When the Bitcoin mining cost ($81,000) is higher than the market price (suppose $70,000), the operation is not profitable in terms of immediate cash flow. However, the decision to keep mining is more complex than a simple “yes” or “no.” Whether it is “profitable” depends on your timeline and business structure.
Why it is NOT Profitable (Short-Term)
In 2026, if you mine a Bitcoin for $81,000 and sell it immediately for $70,000, you have a net loss of $11,000.
- Negative Cash Flow: You are spending more on electricity, cooling, and hardware maintenance than you are bringing in.
- Operational Stress: Small miners with high electricity costs usually go bust or shut down their machines during this phase because they cannot afford the monthly bills.
Why it CAN BE Profitable (Long-Term Strategy)
Professional miners and “Centaurs” often stay online despite the $11,000 loss for several strategic reasons:
- Tax Harvesting: In many countries, business losses can be used to offset taxes on other income. A $11,000 loss per coin can reduce the overall tax burden for a large corporation.
- Speculative HODLing: Miners often don’t sell their rewards immediately. They mine at an $81,000 cost today because they believe Bitcoin will be worth $150,000 in a few years. In their view, they aren’t “losing” $11,000; they are “buying” Bitcoin at a price they expect will double.
- Sunk Costs: If a miner has already paid for 12 months of electricity in advance (a common “take-or-pay” contract), the cost is already gone. At that point, mining anything is better than mining nothing.
- Difficulty Drop: When the price stays below the cost, weak miners quit. This makes it easier (and cheaper) for the remaining miners to earn rewards. Staying online is a way to “outlast” the competition and gain more market share.
|
Perspective |
Profitability Status |
Logic |
|
Retail Miner |
Not Profitable |
High bills and immediate need for cash make the $11k loss fatal. |
|
Institutional Miner |
Strategically Profitable |
High bills and immediate need for cash make the $11k loss fatal. |
|
AI-Pivot Miner |
Profitable |
Switches power to AI tasks when BTC mining is in the red. |
The Relation: Bitcoin Mining Cost, its Price, and Hashrate
These three factors are locked in a constant “Feedback Loop.”
- Profitability Squeeze (The Current State)
When the Mining Cost > BTC Price, profit margins vanish. Miners start losing $11,000 for every coin they produce. At this stage, the Hashrate usually begins to stall or drop as the least efficient miners (those with high electricity bills) turn off their machines to save money.
- The Difficulty Adjustment (The Auto-Correction)
Bitcoin has a built-in “thermostat” called Difficulty Adjustment that triggers every two weeks:
- Lower Hashrate = Easier Mining: If miners shut down and the bitcoin hashrate drops, the network realizes there is less competition.
- Cost Reduction: It then makes the mathematical puzzles easier to solve. This automatically lowers the “Mining Cost,” bringing it back down toward the market price of $70,000.

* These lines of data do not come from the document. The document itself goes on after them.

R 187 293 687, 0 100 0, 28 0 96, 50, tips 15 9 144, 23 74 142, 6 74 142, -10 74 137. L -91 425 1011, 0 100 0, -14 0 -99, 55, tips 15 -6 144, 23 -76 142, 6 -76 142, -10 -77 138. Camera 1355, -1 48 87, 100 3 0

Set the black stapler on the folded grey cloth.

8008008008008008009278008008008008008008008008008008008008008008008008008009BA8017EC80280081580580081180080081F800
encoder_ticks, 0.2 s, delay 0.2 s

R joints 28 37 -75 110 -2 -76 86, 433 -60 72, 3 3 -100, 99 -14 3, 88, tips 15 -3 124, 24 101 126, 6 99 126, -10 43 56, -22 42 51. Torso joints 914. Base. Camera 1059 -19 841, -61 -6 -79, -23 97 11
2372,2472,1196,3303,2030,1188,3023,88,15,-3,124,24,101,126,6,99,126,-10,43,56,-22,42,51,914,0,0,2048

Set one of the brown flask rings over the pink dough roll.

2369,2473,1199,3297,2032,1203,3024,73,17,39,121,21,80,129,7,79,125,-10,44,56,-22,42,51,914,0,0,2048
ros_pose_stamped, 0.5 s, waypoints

- Hashrate as a “Buy Signal”
Traders on platforms often watch for a “Hash Ribbon Recovery.”
- When the hashrate starts to rise again after a period of being flat or falling, it means the “weak” miners have been washed out and the “strong” miners are expanding.
- The Result: Historically, a recovering hashrate is one of the most reliable signals that a major Bitcoin price rally is about to begin.

Why is this “The Big Question” in February 2026?
This question is perfectly timed in Feb 2026, the market is currently seeing a massive gap between the market price and the cost of production.
- Data from early February shows the network hashrate has fallen to its lowest level since September 2025. This means “weaker” miners—those paying more than $0.07/kWh for power—have actually stopped mining.
- Because many miners shut down, the Bitcoin network recently had its largest difficulty drop since 2021 (an 11% decrease). This makes it easier—and therefore cheaper—for the “strong” miners who stayed online to earn Bitcoin.
- Many mining companies (like TeraWulf and IREN) are no longer just “Bitcoin miners.” They have become Centaurs of infrastructure. If mining BTC at $70k is unprofitable, they simply flip a switch and sell their electricity and computing power to AI companies instead.
- JPMorgan analysts recently noted that the production cost (now around $77,000) acts as a “soft floor.” Historically, whenever the price stays below this cost for a few weeks, it marks the ultimate market bottom before a massive rally.
Disclaimer: Crypto products & NFTs are unregulated and can be highly risky. There may be no regulatory recourse for any loss from such transactions.
What is Bitcoin mining?
Bitcoin mining is the process of using powerful computers to solve complex puzzles that secure the network and verify transactions in exchange for newly created Bitcoin.
What is Hashrate?
Bitcoin hashrate is the total combined “guessing power” of all the computers in the world currently working to secure the Bitcoin network.